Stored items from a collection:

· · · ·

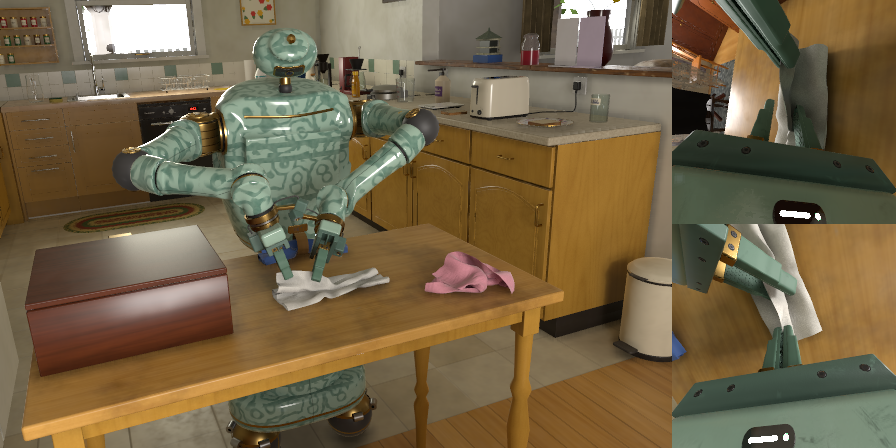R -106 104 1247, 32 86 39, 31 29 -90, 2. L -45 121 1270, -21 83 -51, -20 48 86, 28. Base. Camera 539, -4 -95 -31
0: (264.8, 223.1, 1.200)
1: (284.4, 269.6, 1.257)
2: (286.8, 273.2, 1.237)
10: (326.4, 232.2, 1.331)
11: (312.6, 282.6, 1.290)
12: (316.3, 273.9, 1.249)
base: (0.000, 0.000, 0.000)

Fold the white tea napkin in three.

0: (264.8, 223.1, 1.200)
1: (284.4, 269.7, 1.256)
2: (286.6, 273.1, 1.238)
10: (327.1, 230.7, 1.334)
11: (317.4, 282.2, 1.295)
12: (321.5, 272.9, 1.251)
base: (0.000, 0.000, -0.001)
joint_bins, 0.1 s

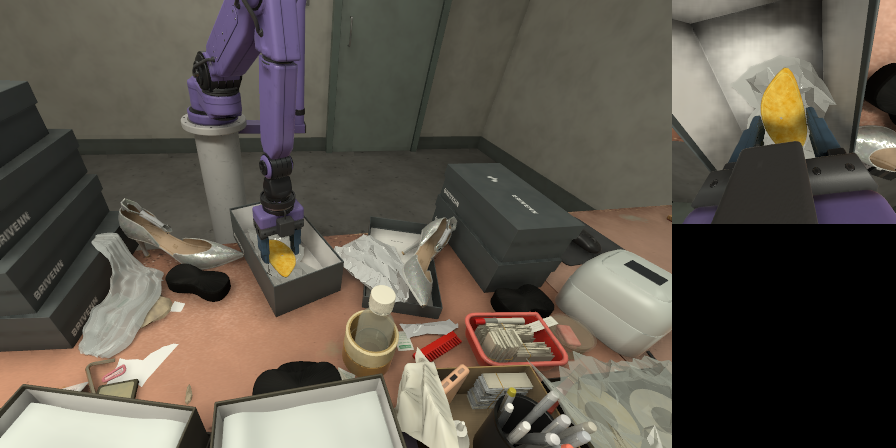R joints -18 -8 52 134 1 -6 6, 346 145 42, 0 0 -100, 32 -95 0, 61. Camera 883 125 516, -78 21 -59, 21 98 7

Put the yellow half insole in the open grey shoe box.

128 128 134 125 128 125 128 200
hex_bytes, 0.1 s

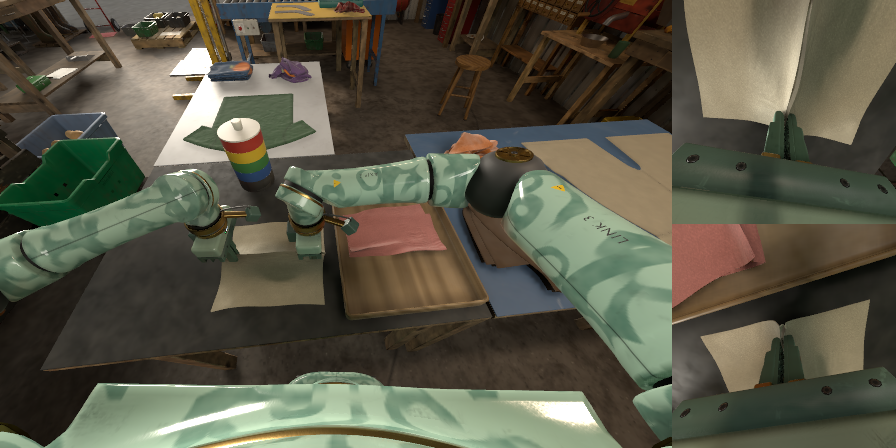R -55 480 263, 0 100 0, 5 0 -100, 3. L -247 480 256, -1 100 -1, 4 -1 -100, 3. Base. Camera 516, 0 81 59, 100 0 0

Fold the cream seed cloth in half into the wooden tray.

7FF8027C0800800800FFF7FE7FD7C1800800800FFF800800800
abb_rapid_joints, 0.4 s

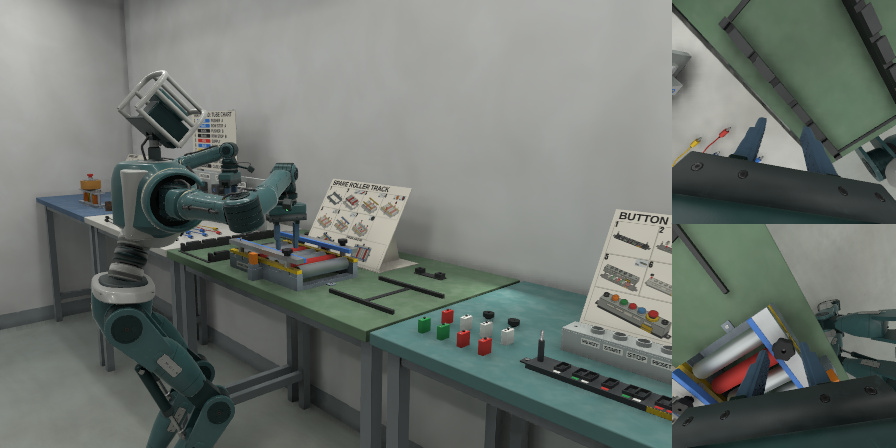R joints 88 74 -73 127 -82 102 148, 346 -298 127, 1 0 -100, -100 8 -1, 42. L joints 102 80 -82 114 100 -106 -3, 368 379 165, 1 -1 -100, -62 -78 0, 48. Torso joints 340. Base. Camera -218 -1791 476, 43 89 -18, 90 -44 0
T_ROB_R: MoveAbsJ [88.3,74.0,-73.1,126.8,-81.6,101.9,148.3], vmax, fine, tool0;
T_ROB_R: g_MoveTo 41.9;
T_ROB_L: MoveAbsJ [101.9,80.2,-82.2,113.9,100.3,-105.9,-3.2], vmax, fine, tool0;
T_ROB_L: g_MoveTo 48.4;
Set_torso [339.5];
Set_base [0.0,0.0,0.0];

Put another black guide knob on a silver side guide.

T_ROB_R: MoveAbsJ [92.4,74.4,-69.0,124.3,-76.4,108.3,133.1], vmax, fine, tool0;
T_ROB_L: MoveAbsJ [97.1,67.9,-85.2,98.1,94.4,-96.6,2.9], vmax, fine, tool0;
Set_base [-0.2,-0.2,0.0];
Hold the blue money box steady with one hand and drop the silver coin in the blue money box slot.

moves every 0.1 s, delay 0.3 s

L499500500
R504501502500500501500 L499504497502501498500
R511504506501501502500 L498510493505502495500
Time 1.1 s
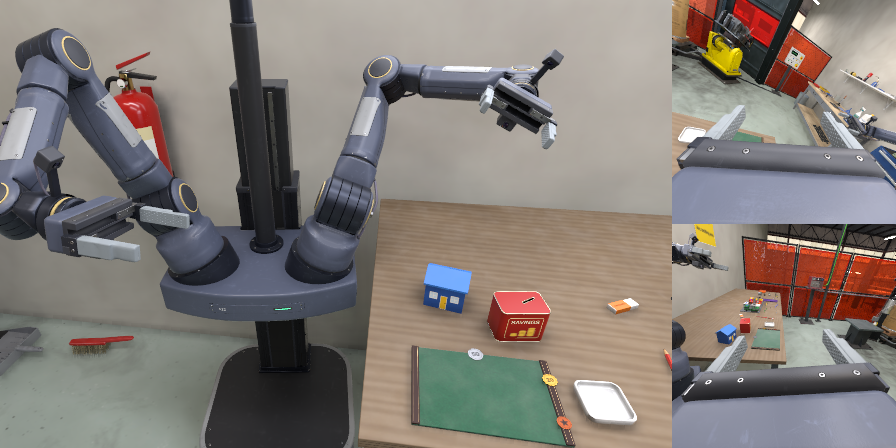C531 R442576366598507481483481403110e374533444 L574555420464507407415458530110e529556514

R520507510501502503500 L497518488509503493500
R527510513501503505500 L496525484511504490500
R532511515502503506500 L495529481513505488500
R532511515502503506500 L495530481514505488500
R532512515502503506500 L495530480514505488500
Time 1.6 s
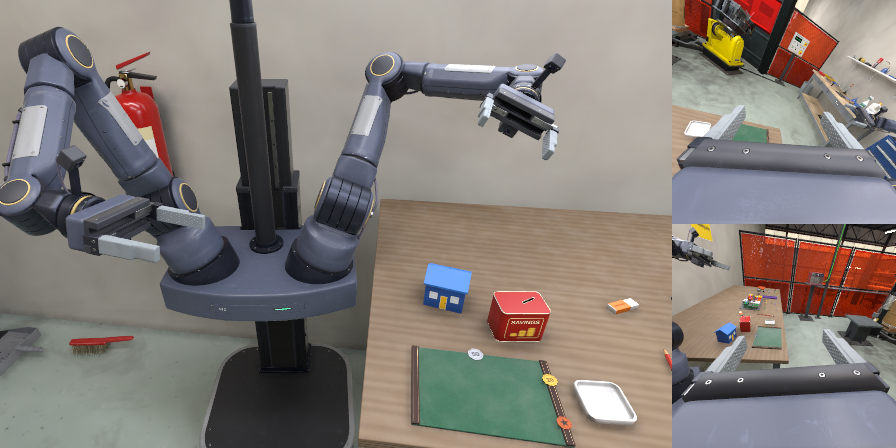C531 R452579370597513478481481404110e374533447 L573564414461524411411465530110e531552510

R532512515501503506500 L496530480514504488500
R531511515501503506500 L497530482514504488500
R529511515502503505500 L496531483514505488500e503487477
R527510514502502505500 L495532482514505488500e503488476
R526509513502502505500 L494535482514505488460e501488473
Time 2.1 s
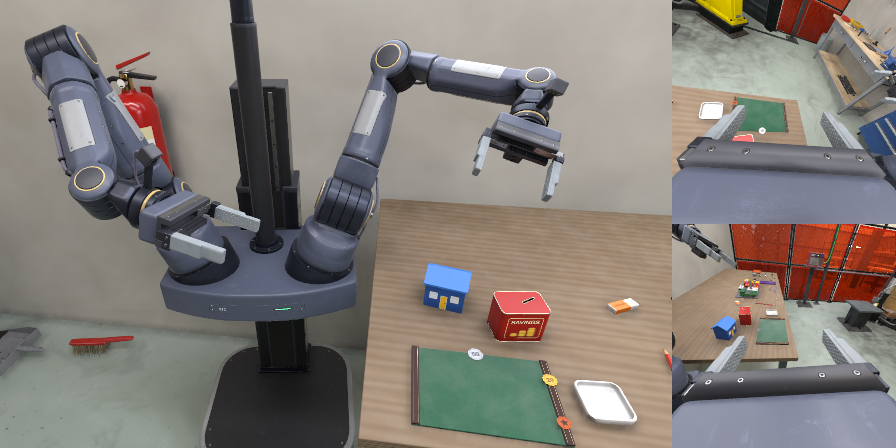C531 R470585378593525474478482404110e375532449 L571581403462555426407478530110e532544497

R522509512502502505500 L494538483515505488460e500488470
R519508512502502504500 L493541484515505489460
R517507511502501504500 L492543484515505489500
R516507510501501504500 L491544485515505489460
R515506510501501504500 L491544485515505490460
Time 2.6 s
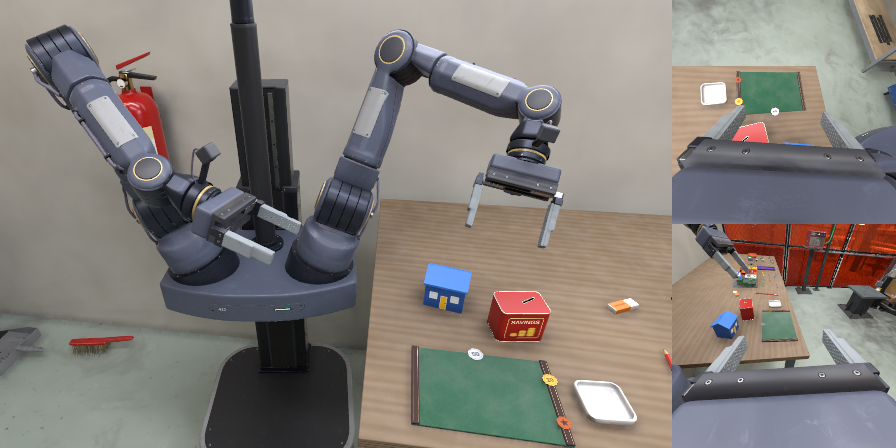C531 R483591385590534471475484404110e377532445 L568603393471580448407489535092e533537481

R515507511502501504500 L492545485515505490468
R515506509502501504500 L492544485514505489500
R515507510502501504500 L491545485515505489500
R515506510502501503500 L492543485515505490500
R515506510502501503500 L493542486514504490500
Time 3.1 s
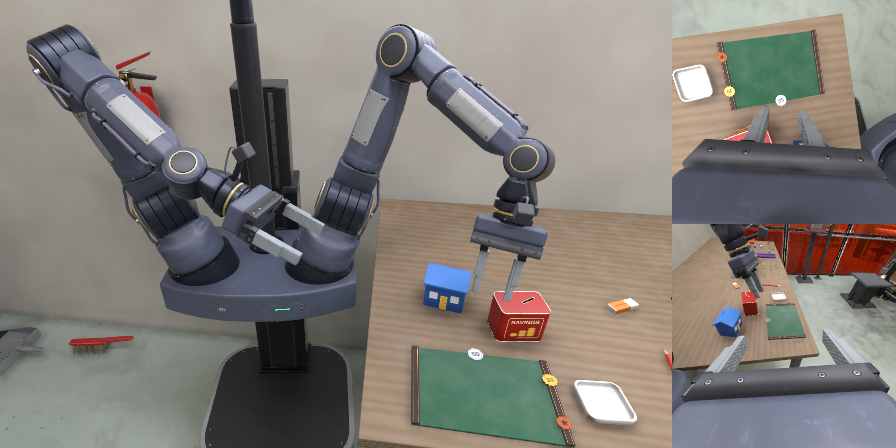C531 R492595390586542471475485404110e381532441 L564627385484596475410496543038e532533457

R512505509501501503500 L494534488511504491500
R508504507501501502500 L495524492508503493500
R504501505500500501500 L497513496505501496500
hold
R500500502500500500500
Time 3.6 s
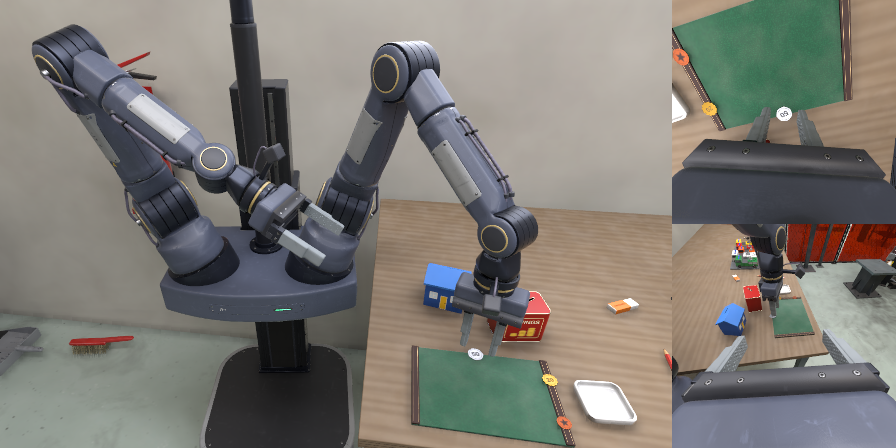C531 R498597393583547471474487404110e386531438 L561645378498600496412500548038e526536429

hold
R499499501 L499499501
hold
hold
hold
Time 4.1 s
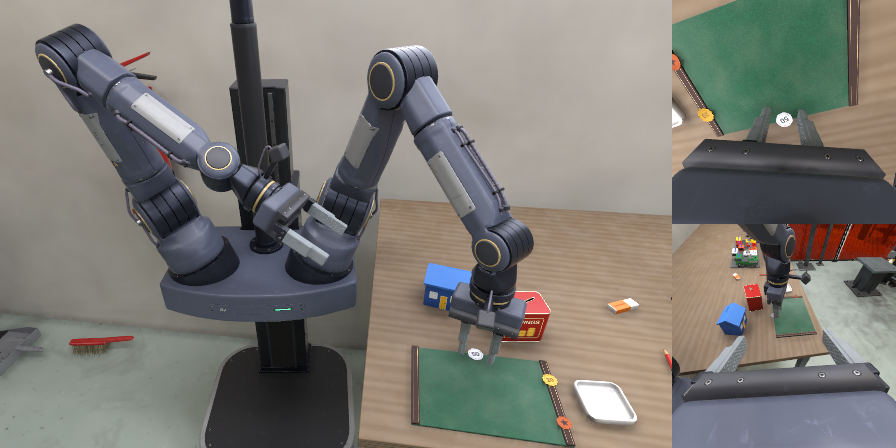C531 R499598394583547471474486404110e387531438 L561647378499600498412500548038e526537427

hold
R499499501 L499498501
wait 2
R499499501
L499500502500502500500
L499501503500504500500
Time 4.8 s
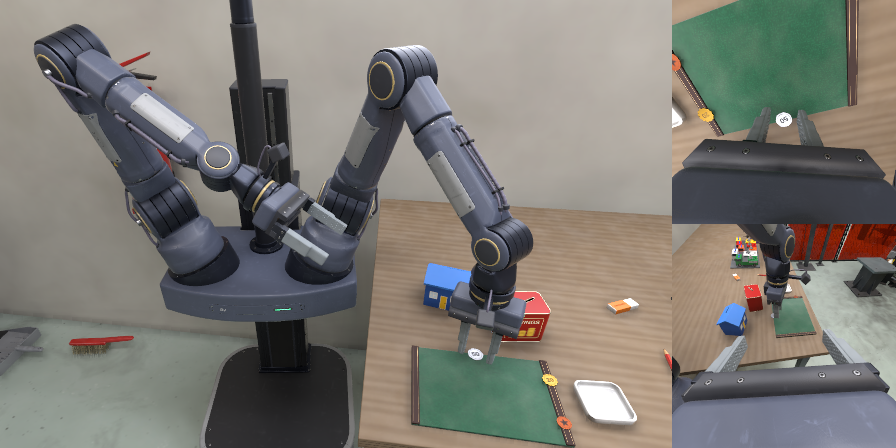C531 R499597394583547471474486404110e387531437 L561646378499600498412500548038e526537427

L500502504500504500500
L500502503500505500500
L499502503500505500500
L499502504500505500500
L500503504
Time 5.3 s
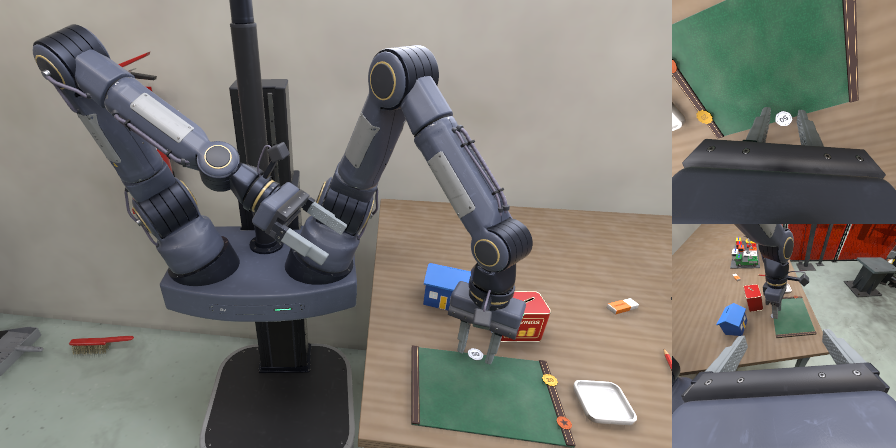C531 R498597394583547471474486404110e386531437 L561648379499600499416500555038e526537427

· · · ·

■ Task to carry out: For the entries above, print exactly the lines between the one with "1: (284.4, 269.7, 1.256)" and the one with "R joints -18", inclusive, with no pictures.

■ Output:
1: (284.4, 269.7, 1.256)
2: (286.6, 273.1, 1.238)
10: (327.1, 230.7, 1.334)
11: (317.4, 282.2, 1.295)
12: (321.5, 272.9, 1.251)
base: (0.000, 0.000, -0.001)
joint_bins, 0.1 s

R joints -18 -8 52 134 1 -6 6, 346 145 42, 0 0 -100, 32 -95 0, 61. Camera 883 125 516, -78 21 -59, 21 98 7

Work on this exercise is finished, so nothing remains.